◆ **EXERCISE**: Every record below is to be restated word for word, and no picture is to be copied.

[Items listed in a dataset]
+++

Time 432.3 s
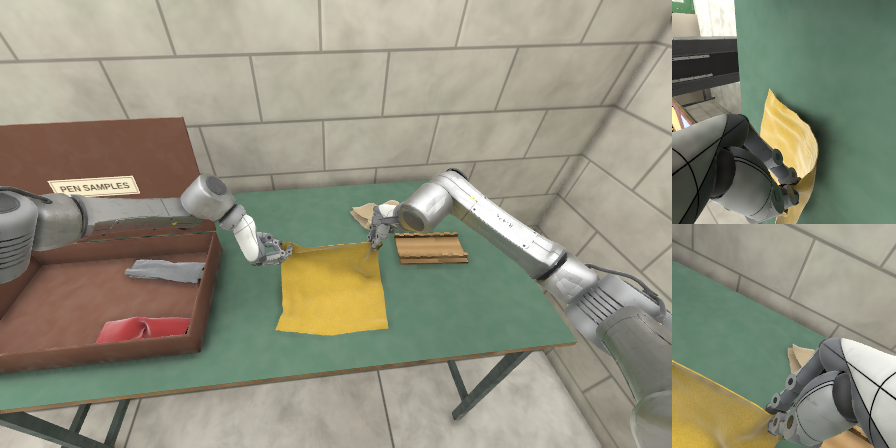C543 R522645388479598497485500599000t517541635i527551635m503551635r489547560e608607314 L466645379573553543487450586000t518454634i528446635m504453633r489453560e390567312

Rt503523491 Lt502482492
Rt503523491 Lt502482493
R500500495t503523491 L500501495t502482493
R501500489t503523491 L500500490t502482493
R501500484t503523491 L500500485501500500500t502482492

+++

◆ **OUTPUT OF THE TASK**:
Time 432.3 s
C543 R522645388479598497485500599000t517541635i527551635m503551635r489547560e608607314 L466645379573553543487450586000t518454634i528446635m504453633r489453560e390567312

Rt503523491 Lt502482492
Rt503523491 Lt502482493
R500500495t503523491 L500501495t502482493
R501500489t503523491 L500500490t502482493
R501500484t503523491 L500500485501500500500t502482492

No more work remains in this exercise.